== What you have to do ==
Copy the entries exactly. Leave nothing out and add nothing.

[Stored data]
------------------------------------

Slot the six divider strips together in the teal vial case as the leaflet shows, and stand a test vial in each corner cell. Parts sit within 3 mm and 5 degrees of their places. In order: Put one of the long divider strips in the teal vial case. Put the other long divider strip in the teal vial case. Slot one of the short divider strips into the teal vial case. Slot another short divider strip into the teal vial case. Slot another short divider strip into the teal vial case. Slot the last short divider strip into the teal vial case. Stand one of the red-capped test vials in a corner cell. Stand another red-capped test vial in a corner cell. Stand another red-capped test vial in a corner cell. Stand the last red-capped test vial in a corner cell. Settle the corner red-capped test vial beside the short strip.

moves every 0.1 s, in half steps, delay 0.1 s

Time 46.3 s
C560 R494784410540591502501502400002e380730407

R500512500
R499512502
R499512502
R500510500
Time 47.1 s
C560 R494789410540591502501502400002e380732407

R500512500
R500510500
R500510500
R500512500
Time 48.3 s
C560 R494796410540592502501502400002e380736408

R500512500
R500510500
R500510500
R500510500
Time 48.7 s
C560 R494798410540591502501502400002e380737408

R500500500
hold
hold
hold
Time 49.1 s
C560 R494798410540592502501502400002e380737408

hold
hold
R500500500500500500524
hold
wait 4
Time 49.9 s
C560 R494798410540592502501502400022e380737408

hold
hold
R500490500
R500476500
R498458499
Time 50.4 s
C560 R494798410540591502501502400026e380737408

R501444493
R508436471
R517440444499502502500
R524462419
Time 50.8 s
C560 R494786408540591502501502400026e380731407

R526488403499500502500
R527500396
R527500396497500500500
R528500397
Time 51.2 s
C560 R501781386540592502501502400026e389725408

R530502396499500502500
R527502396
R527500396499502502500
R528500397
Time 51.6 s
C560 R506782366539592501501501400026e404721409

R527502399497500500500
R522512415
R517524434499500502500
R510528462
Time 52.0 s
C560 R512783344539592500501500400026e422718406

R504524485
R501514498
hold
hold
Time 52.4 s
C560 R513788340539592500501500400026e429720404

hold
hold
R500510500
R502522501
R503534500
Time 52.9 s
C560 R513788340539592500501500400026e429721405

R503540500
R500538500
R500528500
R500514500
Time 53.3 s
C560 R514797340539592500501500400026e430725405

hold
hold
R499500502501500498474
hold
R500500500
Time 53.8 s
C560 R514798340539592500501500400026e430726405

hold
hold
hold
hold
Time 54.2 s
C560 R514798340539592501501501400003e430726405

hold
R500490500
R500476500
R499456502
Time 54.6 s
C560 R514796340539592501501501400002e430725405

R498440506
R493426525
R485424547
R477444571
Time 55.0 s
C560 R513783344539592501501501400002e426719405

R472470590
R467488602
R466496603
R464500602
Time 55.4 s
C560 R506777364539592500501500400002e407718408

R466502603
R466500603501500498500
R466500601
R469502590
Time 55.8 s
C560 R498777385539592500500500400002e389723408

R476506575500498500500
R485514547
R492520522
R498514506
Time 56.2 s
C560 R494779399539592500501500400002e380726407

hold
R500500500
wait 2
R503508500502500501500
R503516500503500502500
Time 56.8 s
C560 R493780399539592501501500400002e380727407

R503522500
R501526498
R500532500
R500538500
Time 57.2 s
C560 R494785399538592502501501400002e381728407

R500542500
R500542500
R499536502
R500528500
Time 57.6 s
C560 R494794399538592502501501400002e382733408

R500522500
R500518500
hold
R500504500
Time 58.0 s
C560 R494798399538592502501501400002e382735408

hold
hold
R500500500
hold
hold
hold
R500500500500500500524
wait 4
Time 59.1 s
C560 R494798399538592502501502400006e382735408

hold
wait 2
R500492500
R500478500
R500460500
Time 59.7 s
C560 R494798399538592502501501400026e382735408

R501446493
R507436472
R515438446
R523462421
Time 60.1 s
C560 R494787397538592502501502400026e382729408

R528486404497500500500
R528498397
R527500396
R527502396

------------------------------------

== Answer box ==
Slot the six divider strips together in the teal vial case as the leaflet shows, and stand a test vial in each corner cell. Parts sit within 3 mm and 5 degrees of their places. In order: Put one of the long divider strips in the teal vial case. Put the other long divider strip in the teal vial case. Slot one of the short divider strips into the teal vial case. Slot another short divider strip into the teal vial case. Slot another short divider strip into the teal vial case. Slot the last short divider strip into the teal vial case. Stand one of the red-capped test vials in a corner cell. Stand another red-capped test vial in a corner cell. Stand another red-capped test vial in a corner cell. Stand the last red-capped test vial in a corner cell. Settle the corner red-capped test vial beside the short strip.

moves every 0.1 s, in half steps, delay 0.1 s

Time 46.3 s
C560 R494784410540591502501502400002e380730407

R500512500
R499512502
R499512502
R500510500
Time 47.1 s
C560 R494789410540591502501502400002e380732407

R500512500
R500510500
R500510500
R500512500
Time 48.3 s
C560 R494796410540592502501502400002e380736408

R500512500
R500510500
R500510500
R500510500
Time 48.7 s
C560 R494798410540591502501502400002e380737408

R500500500
hold
hold
hold
Time 49.1 s
C560 R494798410540592502501502400002e380737408

hold
hold
R500500500500500500524
hold
wait 4
Time 49.9 s
C560 R494798410540592502501502400022e380737408

hold
hold
R500490500
R500476500
R498458499
Time 50.4 s
C560 R494798410540591502501502400026e380737408

R501444493
R508436471
R517440444499502502500
R524462419
Time 50.8 s
C560 R494786408540591502501502400026e380731407

R526488403499500502500
R527500396
R527500396497500500500
R528500397
Time 51.2 s
C560 R501781386540592502501502400026e389725408

R530502396499500502500
R527502396
R527500396499502502500
R528500397
Time 51.6 s
C560 R506782366539592501501501400026e404721409

R527502399497500500500
R522512415
R517524434499500502500
R510528462
Time 52.0 s
C560 R512783344539592500501500400026e422718406

R504524485
R501514498
hold
hold
Time 52.4 s
C560 R513788340539592500501500400026e429720404

hold
hold
R500510500
R502522501
R503534500
Time 52.9 s
C560 R513788340539592500501500400026e429721405

R503540500
R500538500
R500528500
R500514500
Time 53.3 s
C560 R514797340539592500501500400026e430725405

hold
hold
R499500502501500498474
hold
R500500500
Time 53.8 s
C560 R514798340539592500501500400026e430726405

hold
hold
hold
hold
Time 54.2 s
C560 R514798340539592501501501400003e430726405

hold
R500490500
R500476500
R499456502
Time 54.6 s
C560 R514796340539592501501501400002e430725405

R498440506
R493426525
R485424547
R477444571
Time 55.0 s
C560 R513783344539592501501501400002e426719405

R472470590
R467488602
R466496603
R464500602
Time 55.4 s
C560 R506777364539592500501500400002e407718408

R466502603
R466500603501500498500
R466500601
R469502590
Time 55.8 s
C560 R498777385539592500500500400002e389723408

R476506575500498500500
R485514547
R492520522
R498514506
Time 56.2 s
C560 R494779399539592500501500400002e380726407

hold
R500500500
wait 2
R503508500502500501500
R503516500503500502500
Time 56.8 s
C560 R493780399539592501501500400002e380727407

R503522500
R501526498
R500532500
R500538500
Time 57.2 s
C560 R494785399538592502501501400002e381728407

R500542500
R500542500
R499536502
R500528500
Time 57.6 s
C560 R494794399538592502501501400002e382733408

R500522500
R500518500
hold
R500504500
Time 58.0 s
C560 R494798399538592502501501400002e382735408

hold
hold
R500500500
hold
hold
hold
R500500500500500500524
wait 4
Time 59.1 s
C560 R494798399538592502501502400006e382735408

hold
wait 2
R500492500
R500478500
R500460500
Time 59.7 s
C560 R494798399538592502501501400026e382735408

R501446493
R507436472
R515438446
R523462421
Time 60.1 s
C560 R494787397538592502501502400026e382729408

R528486404497500500500
R528498397
R527500396
R527502396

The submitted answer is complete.